Mungkin yang lebih buruk, undang-undang tersebut, dikombinasikan dengan tindakan Jokowi lainnya, dapat secara dramatis meningkatkan kekuasaan pemerintah nasional, membalikkan tahun-tahun desentralisasi. Terlepas dari kekurangannya, desentralisasi telah menjadi kemenangan bagi demokrasi Indonesia, memperkuat keterlibatan publik dalam politik, dan membantu membina generasi baru politisi lokal (ironisnya, termasuk Jokowi) yang tidak berasal dari elit militer dan politik tradisional di Jakarta.

Saat menjabat, Jokowi telah mengalihkan lebih banyak kekuatan politik ke Jakarta, dengan mengurangi kewenangan banyak pejabat lokal dan daerah. Dia juga telah menempatkan banyak kekuatan domestik lainnya kembali ke tangan militer.

Tren yang meresahkan ini memburuk di tengah Covid-19, seiring pasukan keamanan Jokowi telah menindak keras perbedaan pendapat, menahan orang-orang yang mengkritik respons pemerintah terhadap pandemi. ”Memberi Jakarta lebih banyak kekuatan–dalam cakupan ini, dapat menunjukkan represi lebih lanjut dalam apa yang menjadi kisah sukses demokrasi utama di Asia Tenggara hingga saat ini,” tulis Kurlantzick.

Omnibus Law juga mungkin tidak banyak mengekang korupsi daripada ‘iklan’ yang diuarkannya. Meskipun ketentuan-ketentuannya memang dapat mengurangi kekuatan pejabat lokal dan daerah untuk menerima suap–sebagai imbalan untuk mendapatkan izin–hal itu dapat dengan mudah mengalihkan lebih banyak korupsi kembali ke politik nasional, dengan memberi para pemimpin di Jakarta kekuasaan yang lebih besar atas aneka peraturan.
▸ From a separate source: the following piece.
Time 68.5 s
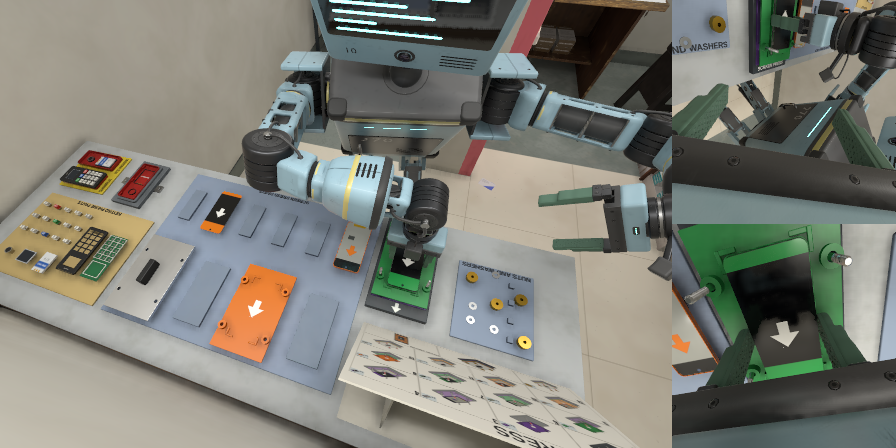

Dalam skenario terburuk, undang-undang tersebut dapat dengan mudah menyebabkan para pemimpin tingkat nasional dan aparat provinsi bersaing untuk mendapatkan suap dari calon investor, seperti yang dicatat analis politik Indonesia Johannes Nugroho. Ini akan menjadi peristiwa suram bagi perusahaan asing yang telah lama mengeluhkan tantangan berbisnis di Indonesia.

Secara keseluruhan, Omnibus Law dan dukungan kuat Jokowi menunjukkan, masa jabatan keduanya akan mempercepat tren yang menjadi ciri pertamanya. Jokowi akan terus mendorong reformasi ekonomi, kemungkinan akan memicu protes yang lebih signifikan dari kelompok masyarakat sipil yang pernah melihatnya sebagai sekutu alami.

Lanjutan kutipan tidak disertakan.